The dynamics of Ethereum staking have taken a drastic shift since the merge as well as the Shapella upgrade. Staking primarily involves locking up a certain amount of ETH in a special contract to support the network’s operations. With the amount of staked ETH on the rise, a section of the community has raised concerns about the high staking ratio and its alleged negative impacts on the network and its users.
Researchers at the ETH Foundation proposed a change in the token issuance model, stirring a big debate within the community. Proponents of the model have deemed it necessary to ensure the blockchain’s future stability and security.

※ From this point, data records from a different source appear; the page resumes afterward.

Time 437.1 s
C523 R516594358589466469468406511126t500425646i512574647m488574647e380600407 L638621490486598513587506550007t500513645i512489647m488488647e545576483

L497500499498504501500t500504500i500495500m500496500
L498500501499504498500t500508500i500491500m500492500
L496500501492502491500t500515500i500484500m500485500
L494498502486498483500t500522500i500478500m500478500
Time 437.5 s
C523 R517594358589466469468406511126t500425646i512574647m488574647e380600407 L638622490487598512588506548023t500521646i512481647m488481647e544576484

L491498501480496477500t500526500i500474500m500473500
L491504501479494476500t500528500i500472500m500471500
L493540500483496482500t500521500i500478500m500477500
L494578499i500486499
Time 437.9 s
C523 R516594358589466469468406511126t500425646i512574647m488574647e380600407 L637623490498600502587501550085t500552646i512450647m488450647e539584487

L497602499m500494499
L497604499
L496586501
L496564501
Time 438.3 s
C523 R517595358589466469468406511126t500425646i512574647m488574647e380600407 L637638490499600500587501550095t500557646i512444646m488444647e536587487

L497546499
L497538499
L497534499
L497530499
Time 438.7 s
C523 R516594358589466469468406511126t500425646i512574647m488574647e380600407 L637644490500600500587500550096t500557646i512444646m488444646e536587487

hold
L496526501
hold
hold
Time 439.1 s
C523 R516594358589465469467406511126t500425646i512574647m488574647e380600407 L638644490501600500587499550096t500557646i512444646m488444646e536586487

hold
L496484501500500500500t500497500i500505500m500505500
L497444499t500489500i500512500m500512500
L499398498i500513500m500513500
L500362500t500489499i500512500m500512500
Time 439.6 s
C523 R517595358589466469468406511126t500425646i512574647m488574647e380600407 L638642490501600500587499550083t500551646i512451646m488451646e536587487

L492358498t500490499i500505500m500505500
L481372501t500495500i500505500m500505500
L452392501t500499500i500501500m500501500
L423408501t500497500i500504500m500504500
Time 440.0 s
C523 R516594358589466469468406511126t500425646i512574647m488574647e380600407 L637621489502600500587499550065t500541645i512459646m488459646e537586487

As per them, too much staked Ether could trigger issues like decreasing rewards for stakers and making it more expensive to use the chain for everyday transactions.
Others argued that modifying how stakers are rewarded would amount to violating ETH core principles and might not be good for the network’s long-term success. They also caution that these might even attract unwanted attention from regulators.
Ethereum Developer Sheds Light On Network Integrity
Amid the ongoing debate, a member raised a crucial point in the security model of ETH’s PoS system and the concept of staking. When a user stakes their ETH but still holds a liquid claim [like stETH or other similar tokens], the act of staking may not represent a true sacrifice or “skin in the game,” as they still have access to their locked ETH through the liquid claim, which can be traded or used in other transactions.
A question I have about Ethereum’s security model is, if everyone stakes their ETH, but still has stETH [or some other liquid claim] then how does the lockup represent any kind of sacrifice or skin in the game. And if there’s no sacrifice, where does the security come from?
Subsequently, this arrangement might weaken their incentive to act honestly and uphold the network’s integrity.
In response, core ETH developer Tim Beiko acknowledged that an individual user may not directly face risks on their staked ETH; they remain indirectly exposed to risks through the potential socialization of losses and risk pooling across the network. This mechanism ensures that validators uphold their responsibilities to maintain the security and stability of the Ethereum network.